Now, consider the full conditional distribution for \(\boldsymbol\beta\). We have,

\[\begin{aligned} p(\boldsymbol\beta| \boldsymbol\alpha, \sigma^2_a, \boldsymbol\tau, \mathbb Z, \sigma^2_b, \nu_a, s^2_a, \mathbf X) &= p(\boldsymbol\beta| \boldsymbol\alpha, \mathbb Z, \sigma^2_b, \mathbf X) \\ &\propto p(\mathbb{Z}|\boldsymbol\beta,\mathbf X,\boldsymbol\alpha) \; p(\boldsymbol\beta| \sigma^2_b) \\ &= p(\boldsymbol\beta| \sigma^2_b)\prod_{i=1}^N \underbrace{p(\mathbf{Z}_i|\boldsymbol\beta, \mathbf x_i, \alpha_i)}_{\mathcal{N}(\alpha_i + \mathbf x_i^\top \boldsymbol\beta,1)} \end{aligned}\]

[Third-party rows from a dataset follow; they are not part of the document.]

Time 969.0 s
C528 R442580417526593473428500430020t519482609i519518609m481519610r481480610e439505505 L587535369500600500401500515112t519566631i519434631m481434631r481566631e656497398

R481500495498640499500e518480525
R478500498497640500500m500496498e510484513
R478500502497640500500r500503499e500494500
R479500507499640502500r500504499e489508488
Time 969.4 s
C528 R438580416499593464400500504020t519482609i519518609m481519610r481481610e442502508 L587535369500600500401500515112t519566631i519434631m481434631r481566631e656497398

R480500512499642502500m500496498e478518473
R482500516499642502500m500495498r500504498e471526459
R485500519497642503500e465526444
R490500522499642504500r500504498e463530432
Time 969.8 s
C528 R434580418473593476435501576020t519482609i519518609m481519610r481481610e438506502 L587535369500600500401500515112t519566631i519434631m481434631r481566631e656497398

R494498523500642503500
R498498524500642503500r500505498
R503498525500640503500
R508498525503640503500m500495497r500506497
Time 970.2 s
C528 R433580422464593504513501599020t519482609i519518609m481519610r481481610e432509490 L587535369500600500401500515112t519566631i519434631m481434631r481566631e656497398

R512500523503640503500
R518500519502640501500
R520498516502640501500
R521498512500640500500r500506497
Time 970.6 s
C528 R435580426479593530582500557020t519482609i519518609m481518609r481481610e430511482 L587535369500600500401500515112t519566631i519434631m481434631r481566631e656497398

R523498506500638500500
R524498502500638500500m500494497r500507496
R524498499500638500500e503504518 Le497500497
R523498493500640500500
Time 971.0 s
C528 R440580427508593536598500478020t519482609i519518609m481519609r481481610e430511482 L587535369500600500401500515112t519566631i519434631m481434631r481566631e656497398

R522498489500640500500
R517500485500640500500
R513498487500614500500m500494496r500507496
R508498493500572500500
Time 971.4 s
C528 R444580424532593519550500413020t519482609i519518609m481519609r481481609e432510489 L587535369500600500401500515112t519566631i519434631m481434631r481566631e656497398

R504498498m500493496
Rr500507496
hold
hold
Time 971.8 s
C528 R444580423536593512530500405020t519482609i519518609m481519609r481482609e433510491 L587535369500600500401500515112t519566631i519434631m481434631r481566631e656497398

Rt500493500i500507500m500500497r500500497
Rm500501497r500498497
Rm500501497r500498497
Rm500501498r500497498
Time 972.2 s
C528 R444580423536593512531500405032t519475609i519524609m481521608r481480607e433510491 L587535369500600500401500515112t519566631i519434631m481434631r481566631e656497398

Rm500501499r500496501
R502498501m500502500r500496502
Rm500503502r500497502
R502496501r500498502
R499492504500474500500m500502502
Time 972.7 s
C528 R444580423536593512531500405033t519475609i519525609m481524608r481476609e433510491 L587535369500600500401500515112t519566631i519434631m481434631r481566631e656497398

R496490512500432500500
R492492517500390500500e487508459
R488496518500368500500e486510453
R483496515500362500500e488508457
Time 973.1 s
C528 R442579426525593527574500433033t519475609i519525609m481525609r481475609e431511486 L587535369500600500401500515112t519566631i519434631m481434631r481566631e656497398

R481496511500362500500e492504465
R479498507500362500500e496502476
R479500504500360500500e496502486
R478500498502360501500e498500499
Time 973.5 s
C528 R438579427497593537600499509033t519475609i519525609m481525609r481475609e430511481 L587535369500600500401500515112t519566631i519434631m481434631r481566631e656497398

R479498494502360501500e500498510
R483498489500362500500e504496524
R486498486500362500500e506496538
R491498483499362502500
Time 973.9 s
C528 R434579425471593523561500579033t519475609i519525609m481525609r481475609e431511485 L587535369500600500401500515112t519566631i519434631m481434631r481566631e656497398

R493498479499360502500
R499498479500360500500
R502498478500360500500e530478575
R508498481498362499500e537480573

We cannot necessarily directly apply the Normal-Normal conjugacy result here since \(\boldsymbol\beta\) is \(p\)-dimensional, while the \(\mathbf{Z}_i\) are \(M\)-dimensional vectors. In other words, each player does not only update one component independently as with \(\boldsymbol\alpha\); instead, each player or score evaluation \(Z_{ij}\) updates \(\boldsymbol\beta\) slightly. To derive this conditional distribution, we can again think of the \(\mathbb{Z}\) as \(M\) draws from an \(N\)-dimensional Multivariate Normal distribution with mean vector \(\boldsymbol\alpha + \mathbf X\boldsymbol\beta\) and covariance matrix \(\boldsymbol\Sigma\). This way, we can iteratively update the conditional distribution of \(\boldsymbol\beta\) based on each ranking; each updated posterior for \(\boldsymbol\beta\) is treated as the prior when updating based on the next ranking. Consider for generality \(\boldsymbol\beta \sim \mathcal{N}(\boldsymbol\beta_0, \Lambda_0)\). We can derive the posterior by completing the square in multiple dimensions. Again, let all \(d_i\) represent constants,

\[\begin{aligned} \log p(\boldsymbol\beta|\mathbf Z_j , \boldsymbol\alpha, \sigma^2_b, \mathbf X) &= d_1 - \frac12\left[(\mathbf Z_j - \boldsymbol\alpha - \mathbf X \boldsymbol\beta)^\top\Sigma^{-1}(\mathbf Z_j - \boldsymbol\alpha - \mathbf X \boldsymbol\beta) + (\boldsymbol\beta - \boldsymbol\beta_0 )\Lambda_0^{-1}(\boldsymbol\beta - \boldsymbol\beta_0)\right] \\ &= d_1 - \frac12\bigg[(\mathbf Z_j - \boldsymbol\alpha)^\top\Sigma^{-1}(\mathbf Z_j - \boldsymbol\alpha) - \boldsymbol\beta^\top (\mathbf X^\top\Sigma^{-1}\mathbf X + \Lambda_0^{-1})\boldsymbol\beta \\ &\qquad\qquad\qquad- 2 \boldsymbol\beta^\top(\mathbf X^\top \Sigma^{-1}(\mathbf Z_j - \boldsymbol\alpha) + \Lambda_0^{-1}\boldsymbol\beta_0) + \boldsymbol\beta_0^\top \Lambda_0^{-1}\boldsymbol\beta_0\bigg] \\ &= d_2 - \frac12\left[\boldsymbol\beta^\top (\mathbf X^\top\Sigma^{-1}\mathbf X + \Lambda_0^{-1})\boldsymbol\beta - 2 \boldsymbol\beta^\top(\mathbf X^\top \Sigma^{-1}(\mathbf Z_j - \boldsymbol\alpha) + \Lambda_0^{-1}\boldsymbol\beta_0)\right] \\ &= d_2 - \frac12\left[(\boldsymbol\beta - \boldsymbol\beta_j )\Lambda_j^{-1}(\boldsymbol\beta - \boldsymbol\beta_j)\right] \end{aligned}\]

where

\[\begin{aligned} \Lambda_j^{-1} &= \mathbf X^\top \Sigma^{-1}\mathbf X + \Lambda_0^{-1} \\ \boldsymbol\beta_j &= \Lambda_j(\mathbf X^\top \Sigma^{-1}(\mathbf Z_j - \boldsymbol\alpha) + \Lambda_0^{-1}\boldsymbol\beta_0) \end{aligned}\]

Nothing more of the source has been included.